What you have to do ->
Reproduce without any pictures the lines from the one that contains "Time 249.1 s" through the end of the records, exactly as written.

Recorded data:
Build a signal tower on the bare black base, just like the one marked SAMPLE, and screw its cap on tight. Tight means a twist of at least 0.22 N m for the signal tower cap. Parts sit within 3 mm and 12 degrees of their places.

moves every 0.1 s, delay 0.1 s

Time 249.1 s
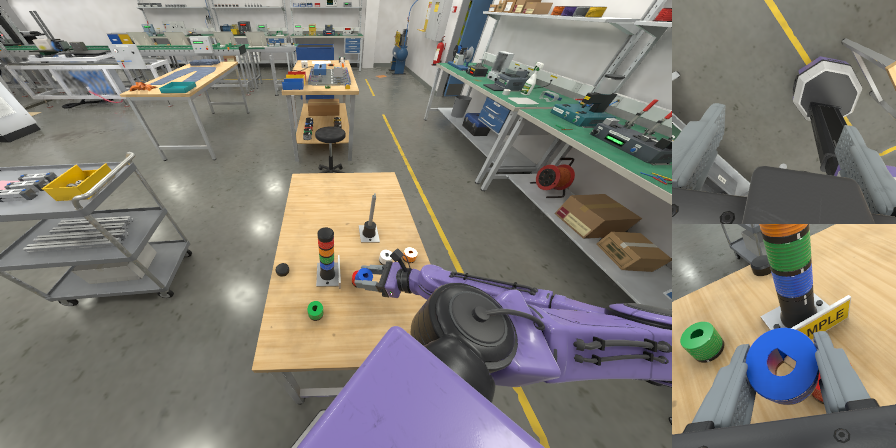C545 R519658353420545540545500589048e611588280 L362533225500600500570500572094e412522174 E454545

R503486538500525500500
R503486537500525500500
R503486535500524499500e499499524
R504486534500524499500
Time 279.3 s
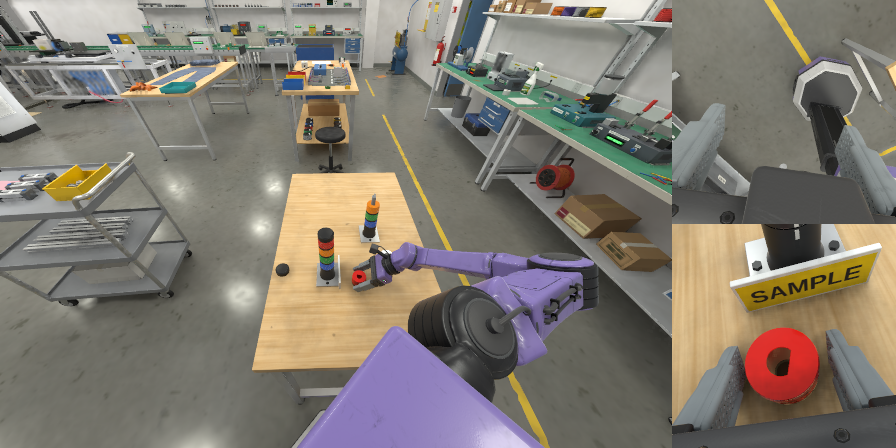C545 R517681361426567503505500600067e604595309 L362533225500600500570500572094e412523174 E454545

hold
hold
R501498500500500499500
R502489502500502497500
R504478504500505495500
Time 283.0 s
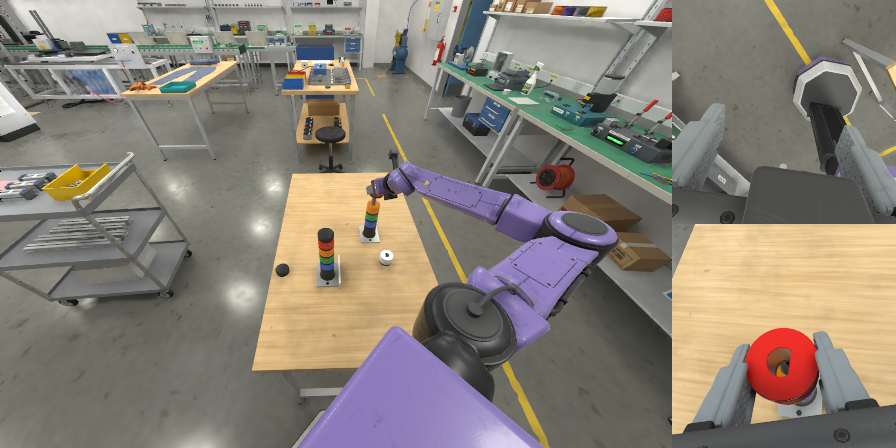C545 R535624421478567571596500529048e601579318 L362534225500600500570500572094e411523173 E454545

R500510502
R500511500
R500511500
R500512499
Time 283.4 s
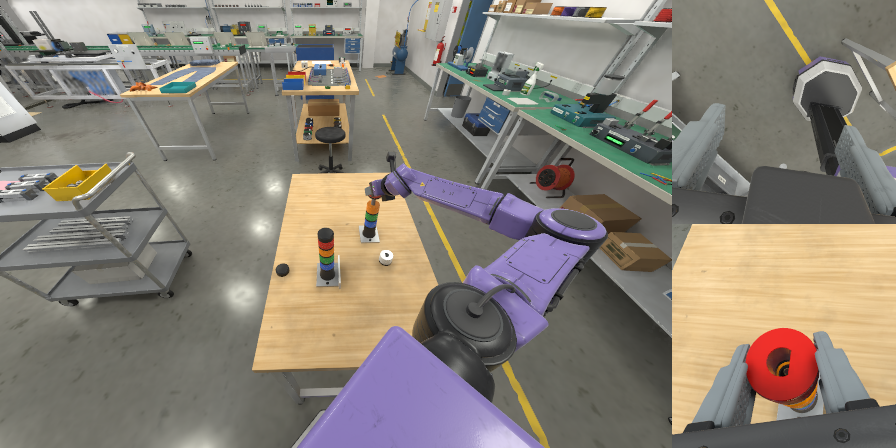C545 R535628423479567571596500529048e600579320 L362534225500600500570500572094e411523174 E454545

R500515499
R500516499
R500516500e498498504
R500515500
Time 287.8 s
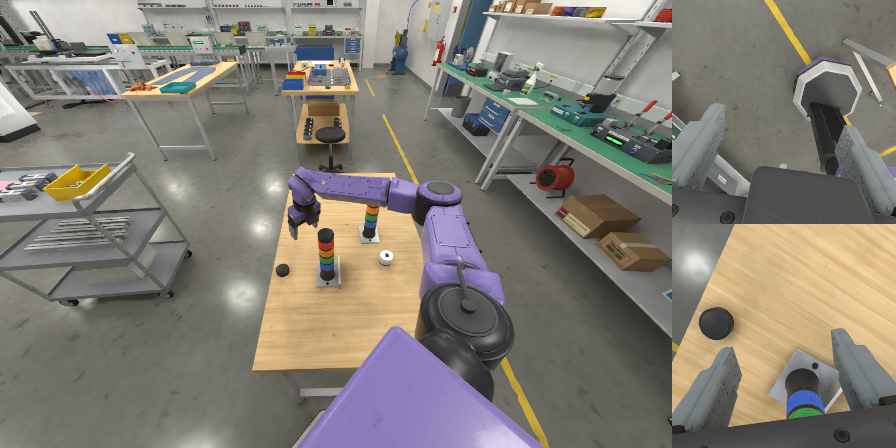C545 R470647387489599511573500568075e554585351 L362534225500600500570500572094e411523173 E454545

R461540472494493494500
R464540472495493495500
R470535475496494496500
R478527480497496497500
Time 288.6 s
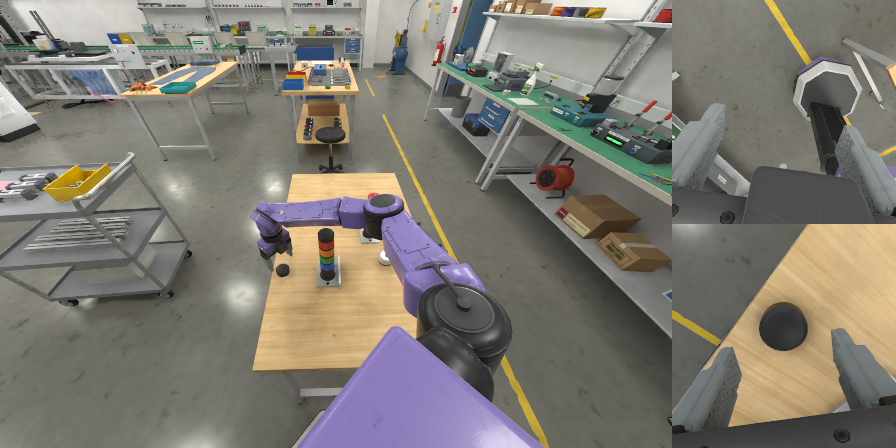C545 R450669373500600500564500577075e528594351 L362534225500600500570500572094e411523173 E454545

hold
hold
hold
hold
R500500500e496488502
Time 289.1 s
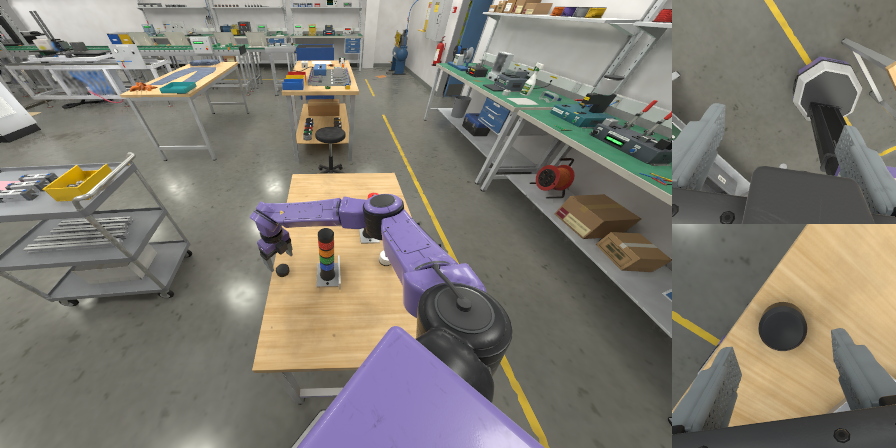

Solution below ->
Time 249.1 s
C545 R519658353420545540545500589048e611588280 L362533225500600500570500572094e412522174 E454545

R503486538500525500500
R503486537500525500500
R503486535500524499500e499499524
R504486534500524499500
Time 279.3 s
C545 R517681361426567503505500600067e604595309 L362533225500600500570500572094e412523174 E454545

hold
hold
R501498500500500499500
R502489502500502497500
R504478504500505495500
Time 283.0 s
C545 R535624421478567571596500529048e601579318 L362534225500600500570500572094e411523173 E454545

R500510502
R500511500
R500511500
R500512499
Time 283.4 s
C545 R535628423479567571596500529048e600579320 L362534225500600500570500572094e411523174 E454545

R500515499
R500516499
R500516500e498498504
R500515500
Time 287.8 s
C545 R470647387489599511573500568075e554585351 L362534225500600500570500572094e411523173 E454545

R461540472494493494500
R464540472495493495500
R470535475496494496500
R478527480497496497500
Time 288.6 s
C545 R450669373500600500564500577075e528594351 L362534225500600500570500572094e411523173 E454545

hold
hold
hold
hold
R500500500e496488502
Time 289.1 s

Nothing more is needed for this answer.